Prices have risen by 54% in the United States, 32% in China and nearly 15% in the European Union between 2015 and 2024. Though policies have been implemented to increase supply and regulate rentals, their impact has been limited and the problem is getting worse

Housing access has become a critical issue worldwide, with cities that were once accessible reaching unsustainable price points. Solutions that have been proposed, like building more houses, capping rents, investing in subsidized housing and limiting the purchase of properties by foreigners have not stemmed the issue’s spread. Between 2015 and 2024, prices rose by 54% in the United States, 32% in China and by nearly 15% in the European Union (including by 26% in Spain), according to the Organisation for Economic Co-operation and Development.

Salaries have not grown apace with real estate prices. In the EU, the median rent rose by 20% between 2010 and 2022, with rental and purchase prices growing by up to 48%, according to Eurostat.

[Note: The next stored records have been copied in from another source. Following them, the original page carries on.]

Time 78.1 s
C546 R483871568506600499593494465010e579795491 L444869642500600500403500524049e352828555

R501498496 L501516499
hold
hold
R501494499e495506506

Underregulated markets are wreaking havoc, and in the United States and Spain, 20% of renters spend more than 40% of their income on housing, while in France, Italy, Portugal and Greece, that percentage varies between 10% and 15%, according to the OECD. Many countries have created programs aimed at increasing the future supply of public housing, but their effectiveness has yet to be determined and analysts say that results will be limited if smarter regional planning decisions are not made.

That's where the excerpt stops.